Harness and no-harness can converge to similar final throughput when the search
space contains one dominant simple family. In this setup the dominant family is
`TP=2, DP=1` over the `run_qwen27b.sh` baseline. The no-harness LLM can still
eventually discover that family within 12 iterations, so final best performance
can be close.

The difference the harness is expected to improve is not necessarily the final
12-iter maximum. It should improve:

- iterations-to-first-good-config;
- number of worse or infeasible proposals after an incumbent is found;
- measured-current config oscillation;
- early-stop behavior once adjacent harness probes no longer justify more GPU
  trials.

## Metrics

- `measured-current`: each trial's own feasible `request_rate_per_gpu`.
  Failed or no-feasible-point trials are recorded as `NA`.
- `accepted-incumbent`: best deployable value after each trial.

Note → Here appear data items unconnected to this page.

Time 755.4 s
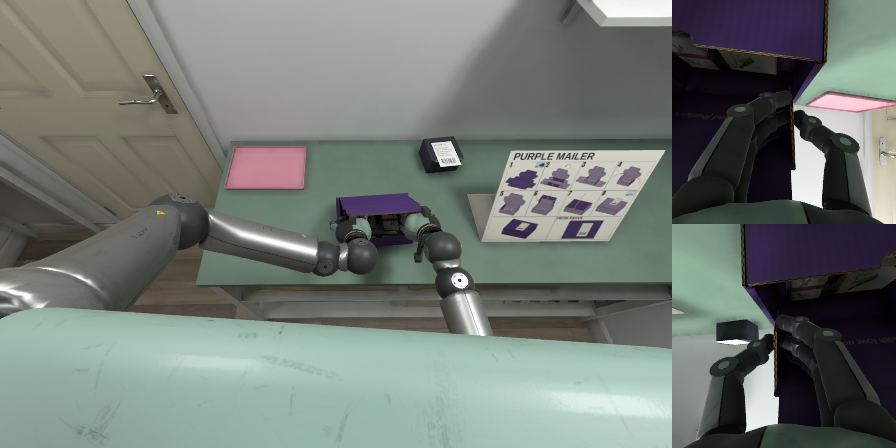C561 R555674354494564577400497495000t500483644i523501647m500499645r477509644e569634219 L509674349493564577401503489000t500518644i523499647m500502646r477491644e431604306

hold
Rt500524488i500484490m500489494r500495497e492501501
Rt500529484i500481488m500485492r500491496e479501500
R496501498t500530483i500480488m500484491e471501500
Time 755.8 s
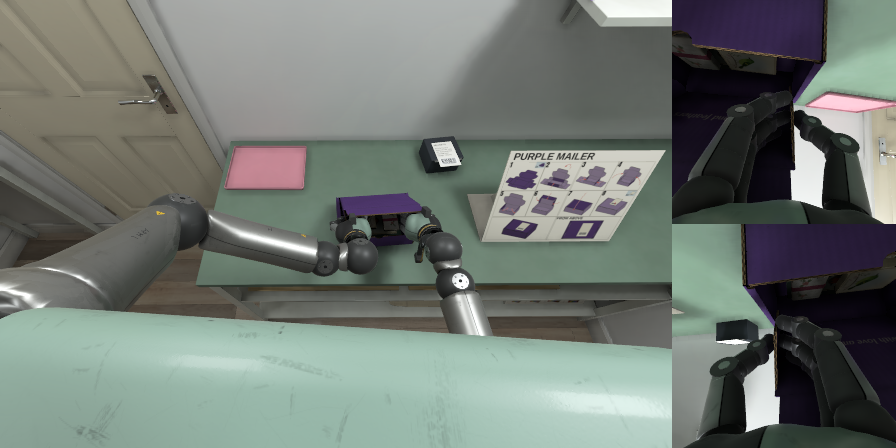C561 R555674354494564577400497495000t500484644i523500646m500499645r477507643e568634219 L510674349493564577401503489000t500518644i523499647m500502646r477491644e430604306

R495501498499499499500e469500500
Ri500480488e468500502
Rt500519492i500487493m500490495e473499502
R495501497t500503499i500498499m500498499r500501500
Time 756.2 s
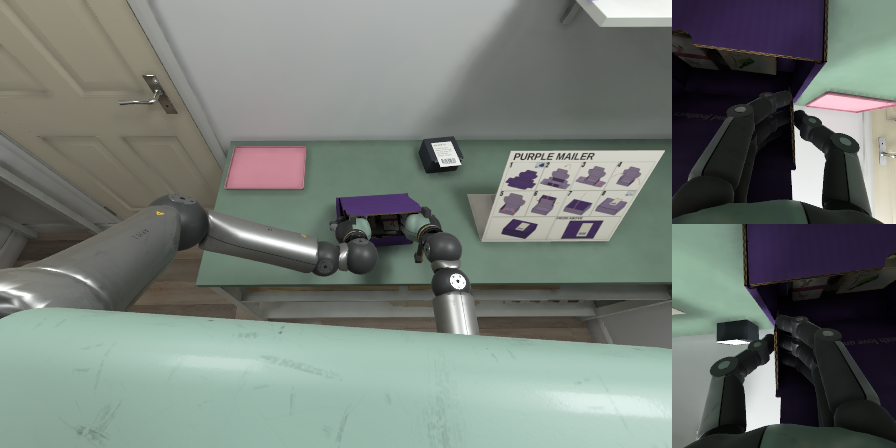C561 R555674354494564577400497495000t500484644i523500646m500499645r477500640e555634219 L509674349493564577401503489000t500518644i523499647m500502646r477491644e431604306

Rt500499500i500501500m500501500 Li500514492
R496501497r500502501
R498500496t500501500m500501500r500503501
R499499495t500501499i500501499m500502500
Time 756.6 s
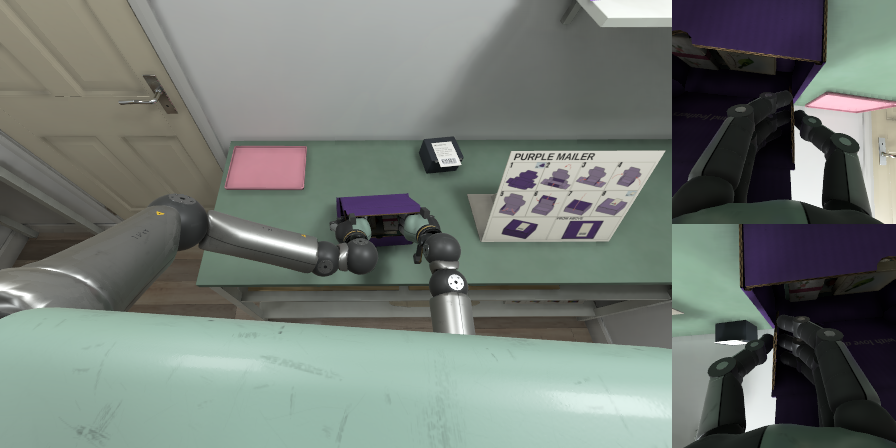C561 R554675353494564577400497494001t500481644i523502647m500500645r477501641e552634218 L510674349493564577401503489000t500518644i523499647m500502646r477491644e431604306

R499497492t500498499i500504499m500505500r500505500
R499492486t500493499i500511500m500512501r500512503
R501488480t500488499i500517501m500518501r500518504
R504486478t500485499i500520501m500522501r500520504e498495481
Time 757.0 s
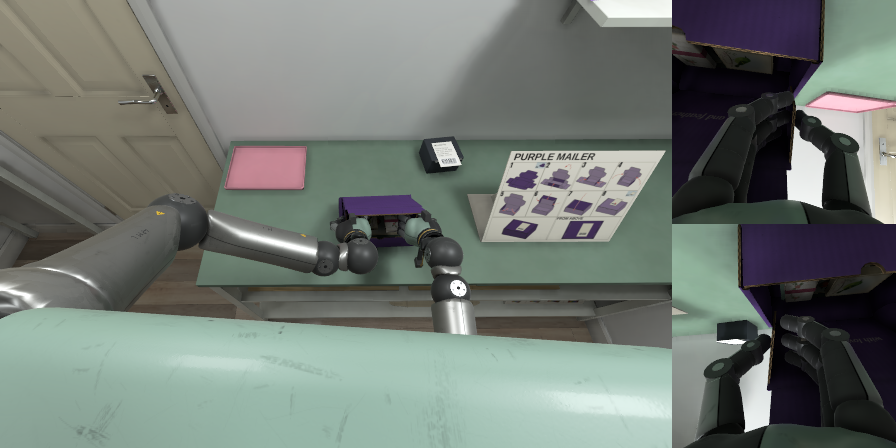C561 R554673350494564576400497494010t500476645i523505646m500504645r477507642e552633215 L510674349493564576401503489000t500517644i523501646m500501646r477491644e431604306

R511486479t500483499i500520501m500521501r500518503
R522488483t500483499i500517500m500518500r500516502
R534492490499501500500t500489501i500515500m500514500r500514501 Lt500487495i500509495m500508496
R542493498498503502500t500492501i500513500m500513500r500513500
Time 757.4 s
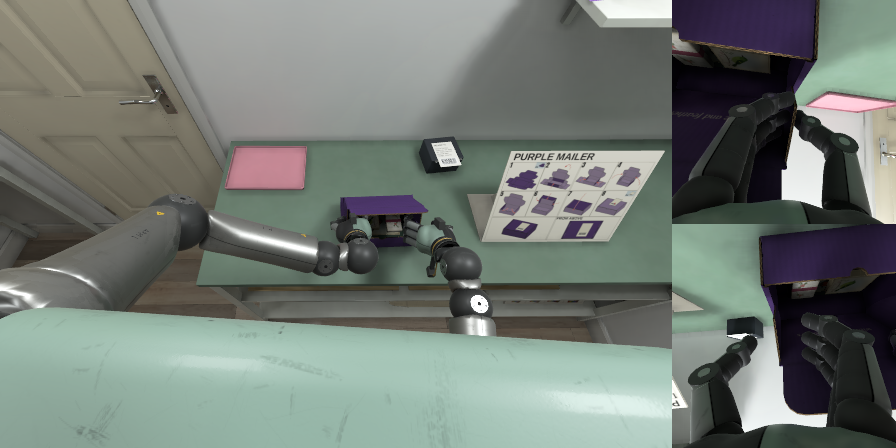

This is the
  standard best-so-far curve and is monotonic by definition.
- `iters-to-best`: first iteration where the final best value or equivalent
  config family appears.
- `wasted-trials-after-best`: trials after first best that are worse, infeasible,
  or no-feasible-point.

## Historical Run9 Re-Read

Source:
`.aituner-tight/dash0-qwen27b-tight-slo-10min-run9-chat-0-8k-codex-topology`
on dash0.

| Variant | Curve | Iter 1 | Iter 2 | Iter 3 | Iter 4 | Iter 5 | Iter 6 | Iter 7 | Iter 8 | Iter 9 | Iter 10 | Iter 11 | Iter 12 |
| --- | --- | ---: | ---: | ---: | ---: | ---: | ---: | ---: | ---: | ---: | ---: | ---: | ---: |
| no-harness run9 | measured-current | 0.0350 | 0.0617 | 0.0392 | 0.2025 | NA | NA | NA | NA | NA | NA | NA | NA |
| no-harness run9 | accepted-incumbent | 0.0350 | 0.0617 | 0.0617 | 0.2025 | 0.2025 | 0.2025 | 0.2025 | 0.2025 | 0.2025 | 0.2025 | 0.2025 | 0.2025 |

Interpretation: the no-harness current-config curve already has a regression at
iter 3 and then many no-feasible-point runtime probes. The monotonic curve only
shows the incumbent policy, not proposal quality.

## New Paired Test Plan

Run on dash0 with internal vLLM and the real `chat_w20260311_1000` 0-8k replay:

- Base spec: `configs/examples/dash0_qwen27b_tight_slo_run4_0_8k.json`.
- Model path:
  `/home/admin/resource/model/464482ce/qwen3.5-27b/256k-0223-internal`.
- Naming note: local configs and dash0 model directories expose this setup as
  Qwen3.5-27B/Qwen35-27B, not `qwen32b`.
- Engine: `/usr/local/bin/vllm`, baseline aligned with `~/run_qwen27b.sh`.
- SLO: 95% pass, stepped TTFT `2s/4s/6s`, TPOT `<=50ms`.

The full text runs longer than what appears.